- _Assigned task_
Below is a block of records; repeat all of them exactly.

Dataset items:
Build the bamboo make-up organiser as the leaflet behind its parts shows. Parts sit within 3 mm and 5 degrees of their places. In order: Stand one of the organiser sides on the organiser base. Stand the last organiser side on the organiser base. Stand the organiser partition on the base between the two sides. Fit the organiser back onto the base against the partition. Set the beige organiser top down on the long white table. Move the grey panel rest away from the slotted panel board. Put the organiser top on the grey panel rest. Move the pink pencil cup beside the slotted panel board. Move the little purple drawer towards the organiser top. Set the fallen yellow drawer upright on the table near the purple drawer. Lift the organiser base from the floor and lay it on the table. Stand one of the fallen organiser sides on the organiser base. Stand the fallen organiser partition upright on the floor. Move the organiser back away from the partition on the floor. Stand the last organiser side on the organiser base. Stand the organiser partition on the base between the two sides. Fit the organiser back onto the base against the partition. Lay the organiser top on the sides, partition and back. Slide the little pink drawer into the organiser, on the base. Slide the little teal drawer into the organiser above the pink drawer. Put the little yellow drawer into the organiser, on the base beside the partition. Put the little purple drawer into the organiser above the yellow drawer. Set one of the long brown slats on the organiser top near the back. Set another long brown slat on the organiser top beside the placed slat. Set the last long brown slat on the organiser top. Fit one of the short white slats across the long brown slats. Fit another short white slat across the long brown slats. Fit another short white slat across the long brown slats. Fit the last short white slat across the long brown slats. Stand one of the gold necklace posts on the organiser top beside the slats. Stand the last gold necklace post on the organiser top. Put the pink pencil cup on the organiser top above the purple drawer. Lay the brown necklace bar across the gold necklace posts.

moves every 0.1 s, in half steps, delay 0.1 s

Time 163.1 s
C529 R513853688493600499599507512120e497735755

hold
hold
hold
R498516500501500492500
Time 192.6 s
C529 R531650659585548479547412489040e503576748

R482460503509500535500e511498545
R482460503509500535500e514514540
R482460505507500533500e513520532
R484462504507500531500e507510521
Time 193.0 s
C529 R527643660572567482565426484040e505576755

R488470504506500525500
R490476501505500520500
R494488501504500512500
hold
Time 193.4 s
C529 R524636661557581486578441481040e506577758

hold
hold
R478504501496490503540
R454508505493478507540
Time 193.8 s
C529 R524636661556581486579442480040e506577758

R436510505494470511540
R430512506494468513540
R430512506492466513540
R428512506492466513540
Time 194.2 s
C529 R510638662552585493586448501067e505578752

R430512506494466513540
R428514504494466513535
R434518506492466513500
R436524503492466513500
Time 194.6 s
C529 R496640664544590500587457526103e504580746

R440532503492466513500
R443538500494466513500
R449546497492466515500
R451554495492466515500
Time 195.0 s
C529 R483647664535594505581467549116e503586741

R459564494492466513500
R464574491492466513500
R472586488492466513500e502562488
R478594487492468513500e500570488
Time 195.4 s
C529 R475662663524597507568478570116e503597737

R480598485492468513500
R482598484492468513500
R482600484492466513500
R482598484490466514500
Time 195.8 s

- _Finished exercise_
Build the bamboo make-up organiser as the leaflet behind its parts shows. Parts sit within 3 mm and 5 degrees of their places. In order: Stand one of the organiser sides on the organiser base. Stand the last organiser side on the organiser base. Stand the organiser partition on the base between the two sides. Fit the organiser back onto the base against the partition. Set the beige organiser top down on the long white table. Move the grey panel rest away from the slotted panel board. Put the organiser top on the grey panel rest. Move the pink pencil cup beside the slotted panel board. Move the little purple drawer towards the organiser top. Set the fallen yellow drawer upright on the table near the purple drawer. Lift the organiser base from the floor and lay it on the table. Stand one of the fallen organiser sides on the organiser base. Stand the fallen organiser partition upright on the floor. Move the organiser back away from the partition on the floor. Stand the last organiser side on the organiser base. Stand the organiser partition on the base between the two sides. Fit the organiser back onto the base against the partition. Lay the organiser top on the sides, partition and back. Slide the little pink drawer into the organiser, on the base. Slide the little teal drawer into the organiser above the pink drawer. Put the little yellow drawer into the organiser, on the base beside the partition. Put the little purple drawer into the organiser above the yellow drawer. Set one of the long brown slats on the organiser top near the back. Set another long brown slat on the organiser top beside the placed slat. Set the last long brown slat on the organiser top. Fit one of the short white slats across the long brown slats. Fit another short white slat across the long brown slats. Fit another short white slat across the long brown slats. Fit the last short white slat across the long brown slats. Stand one of the gold necklace posts on the organiser top beside the slats. Stand the last gold necklace post on the organiser top. Put the pink pencil cup on the organiser top above the purple drawer. Lay the brown necklace bar across the gold necklace posts.

moves every 0.1 s, in half steps, delay 0.1 s

Time 163.1 s
C529 R513853688493600499599507512120e497735755

hold
hold
hold
R498516500501500492500
Time 192.6 s
C529 R531650659585548479547412489040e503576748

R482460503509500535500e511498545
R482460503509500535500e514514540
R482460505507500533500e513520532
R484462504507500531500e507510521
Time 193.0 s
C529 R527643660572567482565426484040e505576755

R488470504506500525500
R490476501505500520500
R494488501504500512500
hold
Time 193.4 s
C529 R524636661557581486578441481040e506577758

hold
hold
R478504501496490503540
R454508505493478507540
Time 193.8 s
C529 R524636661556581486579442480040e506577758

R436510505494470511540
R430512506494468513540
R430512506492466513540
R428512506492466513540
Time 194.2 s
C529 R510638662552585493586448501067e505578752

R430512506494466513540
R428514504494466513535
R434518506492466513500
R436524503492466513500
Time 194.6 s
C529 R496640664544590500587457526103e504580746

R440532503492466513500
R443538500494466513500
R449546497492466515500
R451554495492466515500
Time 195.0 s
C529 R483647664535594505581467549116e503586741

R459564494492466513500
R464574491492466513500
R472586488492466513500e502562488
R478594487492468513500e500570488
Time 195.4 s
C529 R475662663524597507568478570116e503597737

R480598485492468513500
R482598484492468513500
R482600484492466513500
R482598484490466514500
Time 195.8 s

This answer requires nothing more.